Aujourd’hui, nous sommes dans l’époque que je qualifierais de numérique, parce que l’on revient à une logique de réseaux de neurones. Et, là encore, l’idée n’est pas nouvelle : cela existait déjà dans les années 1950, mais pour des raisons scientifiques et techniques, cela marchait très mal. Dans ce modèle, il n’y a plus de connaissances exprimées sous forme de symboles : on donne des exemples à la machine, qui les transforme en vecteurs de nombres et propose des résultats. Si l’on donne à une machine des photos de chats et de chiens, elle va numériquement transposer ces images en matrice de nombres, et va les classer automatiquement pour reconnaitre un chat d’un chien. Mais on ne lui a jamais appris ce qu’était un chat ou un chien !
INA - Par conséquent, peut-on dire que la machine est « intelligente » ?
François Pachet - Selon moi, il faut retourner la question. Il faut se demander si l’intelligence humaine est autre chose que des calculs. À mon sens, il n’y a pas d’argument fort aujourd’hui qui iraient à l’encontre de la création d’un cerveau humain à partir d’un ordinateur. Il n’y a aucune raison de ne pas y arriver. Bien sûr, il y a des choses que l’on ne comprend pas, comme les émotions, qui jouent un rôle important. Mais l’idée n’est pas de reproduire à l’identique un cerveau humain, il s’agit de faire un programme informatique qui résolve des tâches aussi bien ou mieux qu’un cerveau humain. Pour cela, on n’a pas besoin de répliquer toutes les composantes du cerveau humain. Si l’on prend l’exemple de l’avion. L’avion s’est inspiré des oiseaux, mais les avions ne battent pas des ailes... On n’est pas obligé d’imiter le modèle jusqu’au bout. Il est vrai que l’on ne comprend pas grand-chose aux émotions. Doit-on comprendre les émotions pour faire des programmes très intelligents ? La question reste ouverte.
INA - Beaucoup s’interrogent sur les dérives qu’entrainent tous ces nouveaux outils. Qu’en pensez-vous ?
François Pachet - Le grand public souhaiterait un système qui ne dirait que des choses vraies, ce qui n’est pas le cas aujourd’hui. Mais je pense qu’il faut relativiser la notion de vérité. Il y a beaucoup de domaines où le vrai est très subjectif ! Tout cela n’est pas nouveau. L’Histoire est remplie de faux et de falsificateurs, et le révisionnisme historique n’a pas attendu l’intelligence artificielle pour exister. Selon moi, la facilité à créer le faux, va surtout engendrer un sentiment de suspicion plus accru. Il faudra alors mettre en place des systèmes de vérification, qui existent d’ailleurs déjà en partie, puisque c’est ce que permettent de faire les NFT, par exemple.

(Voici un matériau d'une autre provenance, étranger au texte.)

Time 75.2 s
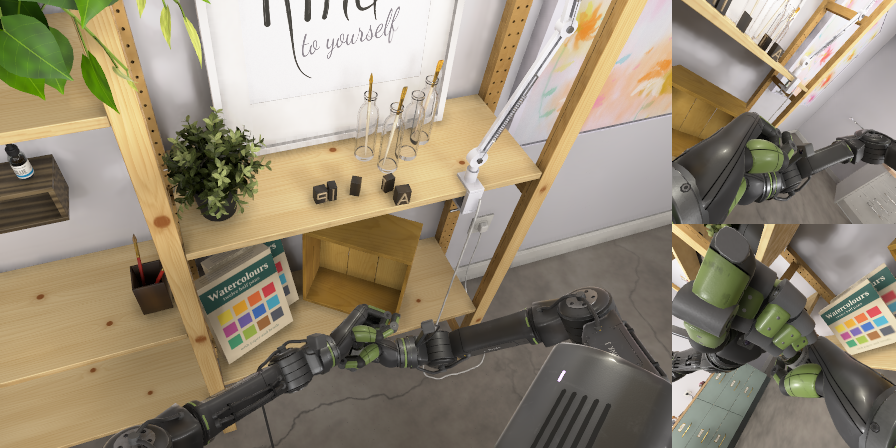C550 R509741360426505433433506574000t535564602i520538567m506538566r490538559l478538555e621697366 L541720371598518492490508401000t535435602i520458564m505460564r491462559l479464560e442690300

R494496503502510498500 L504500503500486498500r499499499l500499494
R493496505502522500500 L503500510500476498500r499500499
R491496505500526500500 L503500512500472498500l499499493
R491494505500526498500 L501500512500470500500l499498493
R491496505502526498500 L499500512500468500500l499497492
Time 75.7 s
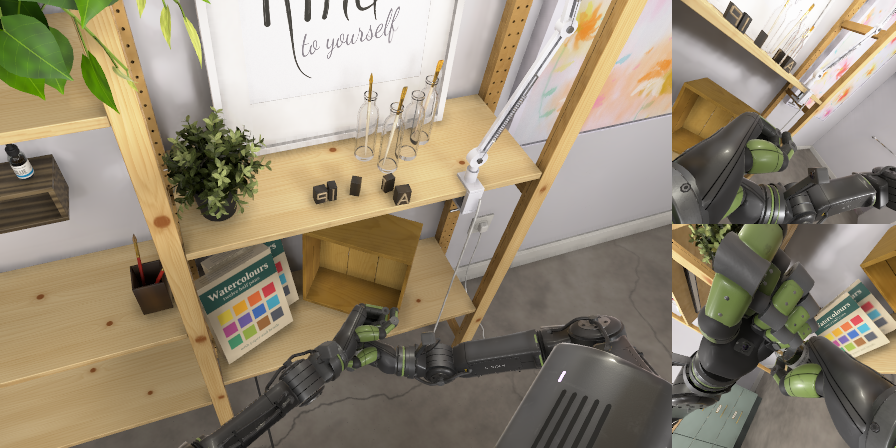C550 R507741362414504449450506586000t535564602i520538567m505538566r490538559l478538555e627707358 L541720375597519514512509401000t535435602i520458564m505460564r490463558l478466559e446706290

Cela dit, le but de l’intelligence artificielle n’est pas vraiment qu’un système dise plus de choses vraies, mais qu’il ait plus de sens commun, plus de capacité de raisonnement. Aujourd’hui, Chat GPT a très peu de capacité de résolution de problème. La société va s'adapter, développer des moyens de maîtriser ces nouveaux outils qui seront sans doute enseignés à l'école : il faut faire confiance à l'être humain !
INA - Quelle est la prochaine étape ?
François Pachet - Ce qui nous semble incroyable aujourd’hui sera totalement banal dans quelques années. Attention : ce n’est pas parce que l’IA réalise mieux une tâche que cela éradique l’activité. Regardez les échecs. Aujourd’hui la machine bat largement l’humain aux échecs. Pour autant, il n’y a jamais eu autant de joueurs d’échecs ! Mais arrivera-t-on à faire des intelligences comme HAL dans 2001, l’Odyssée de l’espace de Stanley Kubrick ? Je ne sais pas. Seul l’avenir le dira.